Elles disent... # 2
Deuxième d'une longue série, toujours par mademoiselle cabana. (mariehelenecabana@yahoo.ca)
Elle dit :
J’aurais pu te frapper, mais ça n’aurait rien changé…
J’ai pas vu grand monde de ma génération rouler en larmes par terre... On ne fait plus comme ça maintenant. Plutôt des mauvaises blagues qui ne finissent pas, des langues trop pendues et la crise qu’on n’a pas vue venir.
J’avais d’abord espéré qu’une chiennerie de plus ne me heurterait pas. Que je pouvais tomber plus bas et que c’était très correct. Il y a toujours pires bassesses…
Je savais bien que t’avais ta tête de tous les jours, la tête que tout le monde connaît qui dit : celui-là pas question…
Pourtant je l’ai sentie entre mes jambes. J’ai senti monter en moi des spasmes. Des spasmes de plaisir de n’avoir rien à te dire. Parce que tu n’as rien à dire.
C’est difficile de savoir d’avance :
Toujours la même approche.
Toujours le même corps.
Mais je n’avais pas mal à la tête…
J’ai juste senti comme une précipitation. Du sang affluer de partout. Un manque d’air remplacé par de l’alcool. J’ai serré les dents bien fort. J’ai mis ma main où je pensais que je devais la mettre. Ça semblait aller.
J’ai senti un autre souffle sur mon cou.
Ça m’a rappelé la fois où j’avais vomi juste avant. Il me restait peut-être encore un peu trop de conscience… J’ai vu ma tête dans l’image que j’ai de moi dans ma tête.
Un moment où j’avais appris ma liberté ; où je croyais que j’étais tirée du nid. Mais où le lendemain matin, la nappe (celle avec des fruits) achetée par ma mère, me rappelait le bonheur et l’impatience du nouveau départ qui contrastaient avec le goût dégueulasse du café mal fait et la douleur anormale que j’avais.
La toilette sentait encore le vomi ; le rideau de douche était à moitié arraché par la faiblesse de mes jambes. J’avais mal choisi la personne qui me soutiendrait…
Cette fois-ci : j’ai vu ma tête dans le miroir d’en face. J’ai touché quelque chose de froid. Je saisissais des moments comme des photos. Ma tête, le mur, ta tête de lâche coupable, l’image que je me fais de ton dos que je ne peux pas voir. Le lavabo, les robinets, tous ces gens dehors…
Mon corps dans le miroir : quelle surprise ! C’était moi ça ?
Je ne comprends pas.
J’ai juste envie de pousser plus loin l’envie absurde des corps étrangers.
Après ? Après je me suis cachée pendant un bout de temps. Ça semblait la meilleure chose à faire : ne pas provoquer l’immonde.
Ils ont dit que j’étais jalouse, froide et triste.
J’ai juste pensé que j’avais pas accepté grand chose de ce qui m’était arrivé. J’ai eu trop besoin de solitude. De mettre ma tête dans un sac en plastique. De pas respirer fort, question de m’asphyxier même sans le sac…

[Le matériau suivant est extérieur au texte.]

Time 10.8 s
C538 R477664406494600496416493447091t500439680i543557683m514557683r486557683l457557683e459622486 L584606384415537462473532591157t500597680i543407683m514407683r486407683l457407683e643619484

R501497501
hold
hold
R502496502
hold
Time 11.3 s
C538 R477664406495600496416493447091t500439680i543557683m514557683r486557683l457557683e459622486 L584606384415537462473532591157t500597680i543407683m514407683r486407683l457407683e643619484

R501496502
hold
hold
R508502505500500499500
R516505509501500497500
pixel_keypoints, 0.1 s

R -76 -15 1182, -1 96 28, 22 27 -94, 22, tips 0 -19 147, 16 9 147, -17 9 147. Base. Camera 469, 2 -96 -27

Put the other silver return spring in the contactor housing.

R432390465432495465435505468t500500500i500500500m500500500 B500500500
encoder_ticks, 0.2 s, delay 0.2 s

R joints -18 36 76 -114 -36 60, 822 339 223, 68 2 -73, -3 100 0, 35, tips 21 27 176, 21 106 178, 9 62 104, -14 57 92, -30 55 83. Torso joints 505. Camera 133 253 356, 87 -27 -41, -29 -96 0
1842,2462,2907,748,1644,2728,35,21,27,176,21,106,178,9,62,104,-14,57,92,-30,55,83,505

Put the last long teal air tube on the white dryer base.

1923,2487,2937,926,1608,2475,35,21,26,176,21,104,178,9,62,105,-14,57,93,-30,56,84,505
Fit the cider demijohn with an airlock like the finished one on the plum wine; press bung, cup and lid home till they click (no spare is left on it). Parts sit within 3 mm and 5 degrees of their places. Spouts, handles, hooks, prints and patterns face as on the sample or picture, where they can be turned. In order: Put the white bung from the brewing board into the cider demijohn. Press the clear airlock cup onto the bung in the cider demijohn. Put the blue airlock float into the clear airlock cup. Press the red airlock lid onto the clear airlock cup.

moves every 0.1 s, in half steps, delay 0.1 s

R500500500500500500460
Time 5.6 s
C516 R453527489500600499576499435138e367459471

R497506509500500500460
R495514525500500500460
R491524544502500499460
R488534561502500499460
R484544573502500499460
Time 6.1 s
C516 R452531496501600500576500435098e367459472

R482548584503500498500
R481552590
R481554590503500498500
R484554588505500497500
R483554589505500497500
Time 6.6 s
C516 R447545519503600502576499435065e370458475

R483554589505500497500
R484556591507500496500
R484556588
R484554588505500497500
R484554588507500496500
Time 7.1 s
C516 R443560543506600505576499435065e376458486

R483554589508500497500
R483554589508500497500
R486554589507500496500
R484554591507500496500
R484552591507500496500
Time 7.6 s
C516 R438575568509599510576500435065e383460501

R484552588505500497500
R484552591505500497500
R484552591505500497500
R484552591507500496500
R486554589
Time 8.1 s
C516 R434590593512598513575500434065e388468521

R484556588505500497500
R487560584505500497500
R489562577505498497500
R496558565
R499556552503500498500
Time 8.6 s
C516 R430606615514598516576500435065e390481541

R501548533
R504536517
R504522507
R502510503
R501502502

T’as cru que tu devais me sauver. C’est pas facile d’être un homme, hein ? Pauvre créature abandonnée…
Mais il n’y a pas tellement de faiblesse en moi…
C’est comme ça : c’est de la haine.
Je ne comprends pas les étrangers. J’ai toujours le goût de leur péter la tête sur le ciment. Il me semble que ce serait plus facile comme ça.
Cracher, mordre, me débattre en convulsions… Dans ces moments-là ; j’ai pas l’impression qu’il y a grand chose d’autre à faire. Ça et pleurer un bon coup en se martelant le corps.
Il n’y a plus rien d’autre en moi que la haine, le désir et la paranoïa.
Peut-être l’amertume…
Et surtout : l’arrière-goût d’une jouissance dont on reste nostalgique.